La soluzione più semplice è utilizzare ogni espressione genica dell’allele come identificazione di una specie (per esempio nel gruppo sanguigno i geni A, B, 0) e misurare la distanza minima fra combinazioni dei geni (AA, BB, 00, AB, A0, B0) e l’allele della specie con un individuo da testare; ma in questo caso è necessario un sequenziamento della popolazione alla caccia dei geni presenti in modo statisticamente rilevante.
Siccome i geni presenti in organismi simili sono comuni a più specie, allora un database dei geni rilevanti nella tassonomia potrebbe essere utilizzato, anche tenendo conto che le lunghezze dei geni sono equivalenti (database per lunghezza e funzione), anche perché penso che la lunghezza dei geni negli alleli sia equivalente.
Penso che si potrebbe utilizzare un DNA di riferimento con tutte le combinazioni possibili dei geni degli alleli come individuo standard della specie, e misurare la distanza minima di un individuo da testare con tutti i differenti geni negli alleli.
Grazie per questo articolo, e per le interessanti idee.
domenico,
i geni Shh sono stati sequenziati nei vari organismi e se guarda le sigle, vedrà che rappresentano la classifica standard.

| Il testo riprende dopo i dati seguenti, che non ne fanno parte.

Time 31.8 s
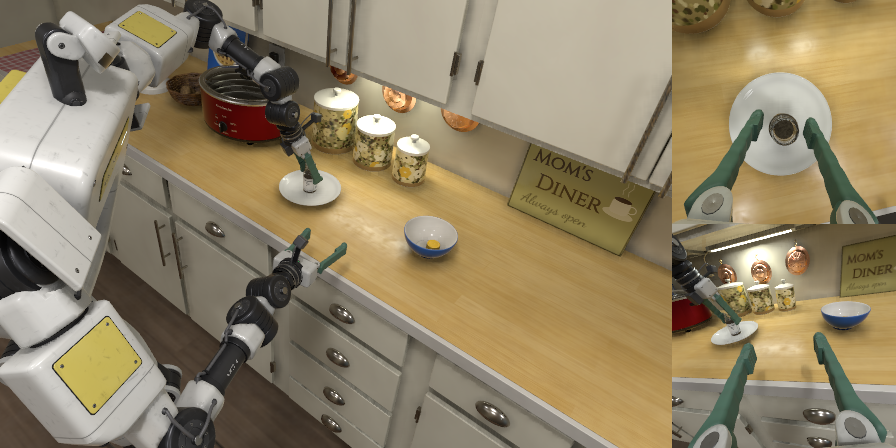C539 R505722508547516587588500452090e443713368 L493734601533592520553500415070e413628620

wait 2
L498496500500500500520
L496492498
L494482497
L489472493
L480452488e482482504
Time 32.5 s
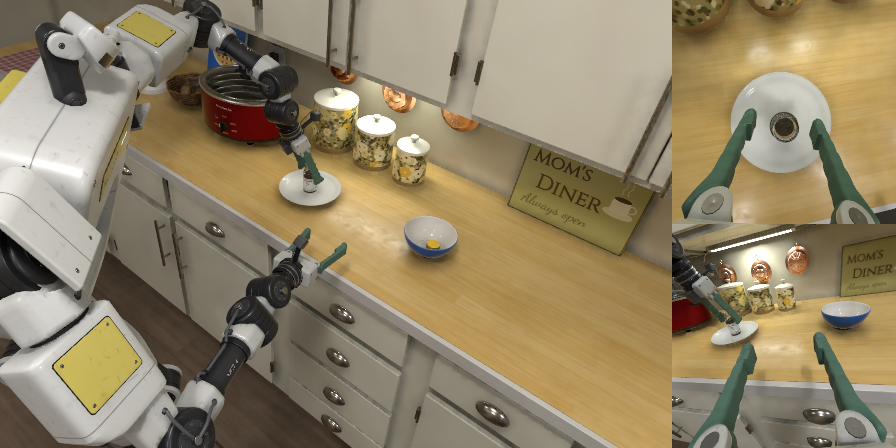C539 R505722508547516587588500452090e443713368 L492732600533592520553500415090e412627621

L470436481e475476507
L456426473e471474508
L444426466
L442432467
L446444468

si potrebbe utilizzare un DNA di riferimento con tutte le combinazioni possibili
è il primo passo, spesso sotto forma di DNA barcoding, ma con tutte le combinazioni possibili non servirebbe a nulla.

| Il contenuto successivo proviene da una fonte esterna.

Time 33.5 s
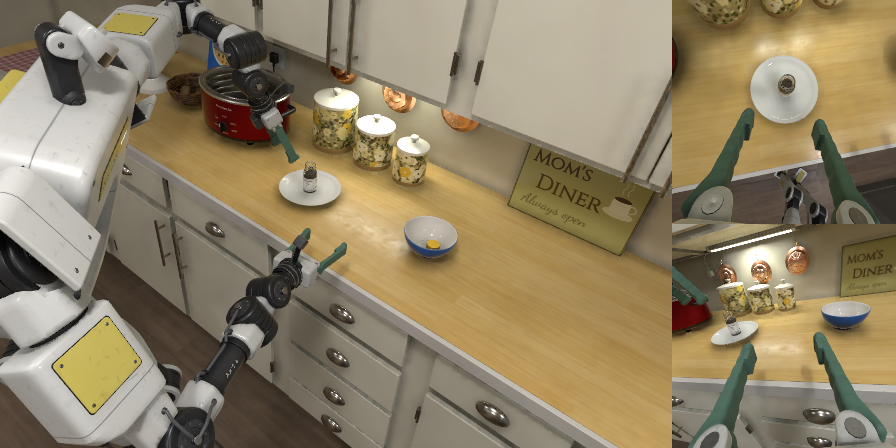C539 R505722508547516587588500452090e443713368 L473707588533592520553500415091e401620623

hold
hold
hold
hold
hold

I codici a barre sono nei database (gene libraries, per esempio quella della moscerina della frutta) e nelle riviste escono di continuo metodi matematici/statistici per estrarne informazioni utili.
—
alberto,
combinazione, oggi su Pikaia è uscito un bell’articolo sull’ibridazione/speciazione dei pesci ciclidi.
Oca
il caso della poliploidia è ben noto e relativamente diffuso nelle piante (al contrario che negli animali) ed infatti il Mallet riporta che tra le piante vascolari il 2-7% delle specie ha avuto questa origine. Solo che bisogna ricordarsi che le specie poliploidi sono riproduttivamente isolate dalle specie genitrici diploidi.

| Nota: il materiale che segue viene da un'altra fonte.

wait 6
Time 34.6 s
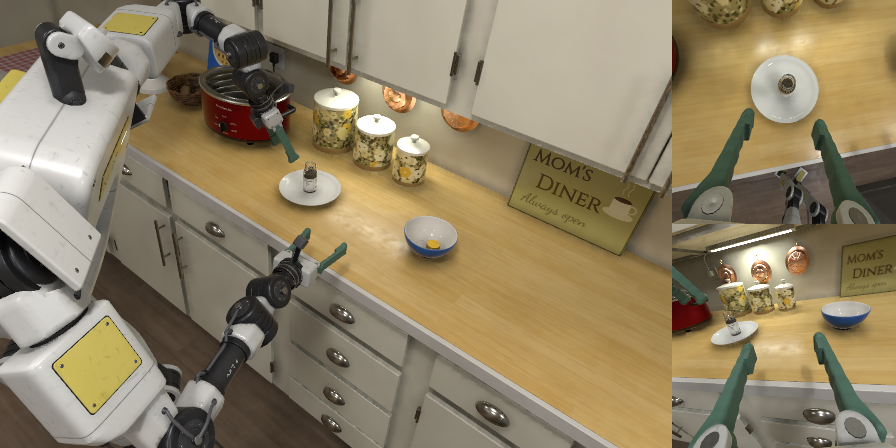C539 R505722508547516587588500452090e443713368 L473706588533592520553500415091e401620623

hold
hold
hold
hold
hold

Riguardo alla speciazione per ibridazione omoploide, nell’ articolo si parla del fatto che queste specie “COULD be abundant … but nonetheless there are A FEW convincing cases” (maiuscolo mio). Questa scarsità può dipendere dalla difficoltà nel dimostrare che è l’ ibridazione ad aver condotto alla speciazione e magari le analisi genomiche future cambieranno la situazione. Solo che ad oggi i dati verificati indicano qualche decina di specie di ibridi omoploidi (compresi i ciclidi tanto amati da Lorenz) rispetto a molte centinaia di migliaia (con una stima del numero di specie non ancora scoperte che varia tra i milioni e le decine di milioni) di specie complessive esistenti.
I numeri attuali parlano da soli, come pure, quanto ricordato dal Mallet, ossia che a fronte di un 10% circa di specie animali e 25% di piante che sono capaci di produrre individui ibridi con altre specie a livello di popolazioni “interspecific hybrids are of course unusual forming <0,1% of individuals in a typical population”.